Using 'expand' in snakemake target rule with constraints
1
0
Entering edit mode
7 days ago
cfos4698 ▴ 270

Dear all,

I'm working on a snakemake workflow where I need to use glob_wildcards (or something similar) to work on all samples in a directory.

SAMPLES = glob_wildcards(os.path.join(READSDIR,"{sample}_L001_R1_001.fastq.gz")).sample
wildcard_constraints:
sample="(?!Undet).*"

rule all:
input:
expand(os.path.join(RESULT_DIR, "fastp/{sample}/trimmed/{sample}_trimmed_R1.fq.gz"), sample = SAMPLES),
expand(os.path.join(RESULT_DIR, "fastp/{sample}/trimmed/{sample}_trimmed_R2.fq.gz"), sample = SAMPLES)

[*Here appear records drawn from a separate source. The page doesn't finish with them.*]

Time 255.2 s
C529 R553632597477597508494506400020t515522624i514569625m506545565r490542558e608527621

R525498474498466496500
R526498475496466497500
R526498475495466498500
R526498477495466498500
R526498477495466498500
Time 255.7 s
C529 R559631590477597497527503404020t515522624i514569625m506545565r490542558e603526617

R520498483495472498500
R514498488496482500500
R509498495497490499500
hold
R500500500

The input/output files for normal/work rules (sorry, don't know the proper name for them) populate correctly based on the {sample} wildcard. All rules finish as expected. However, I expect there to be some samples in the directory that I don't want. I can get around this by adding a global wildcards constraint at the beginning like so:

SAMPLES = glob_wildcards(os.path.join(READSDIR,"{sample}_L001_R1_001.fastq.gz")).sample
wildcard_constraints:
sample="(?!Undet).*"


However, the issue then is a 'MissingInputException':

Missing input files for rule all:
results2/fastp/Undetermined_S0/trimmed/Undetermined_S0_trimmed_R1.fq.gz
results2/fastp/Undetermined_S0/trimmed/Undetermined_S0_trimmed_R2.fq.gz


How can I change the expand function for the target rule input so that it behaves in the same way as the wildcards_constraint (i.e., ignoring files beginning with 'Undet')?

Thanks!

snakemake glob_wildcards expand • 212 views
2
Entering edit mode
7 days ago
yztxwd ▴ 490
SAMPLES = glob_wildcards(os.path.join(READSDIR,"{sample, (?!Undet).*}_L001_R1_001.fastq.gz")).sample

0
Entering edit mode

Thanks, works a charm. I'd gone down the rabbit hole of:

expand(os.path.join(RESULT_DIR, "fastp/{sample}/trimmed/{sample}_trimmed_R1.fq.gz"), sample = [x for x in SAMPLES if 'Undet' not in x])


And it seemed to work, but I prefer the neatness of yours.